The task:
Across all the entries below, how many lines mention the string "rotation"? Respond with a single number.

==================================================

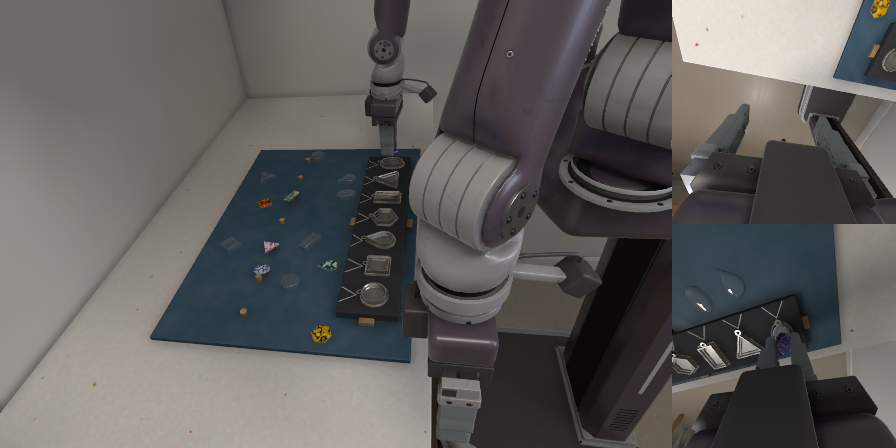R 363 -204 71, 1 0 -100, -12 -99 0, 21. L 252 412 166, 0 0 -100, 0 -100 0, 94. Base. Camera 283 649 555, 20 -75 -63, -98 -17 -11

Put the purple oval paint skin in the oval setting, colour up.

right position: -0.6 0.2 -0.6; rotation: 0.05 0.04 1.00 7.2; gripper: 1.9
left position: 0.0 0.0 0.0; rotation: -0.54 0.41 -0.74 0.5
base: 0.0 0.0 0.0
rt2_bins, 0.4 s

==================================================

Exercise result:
2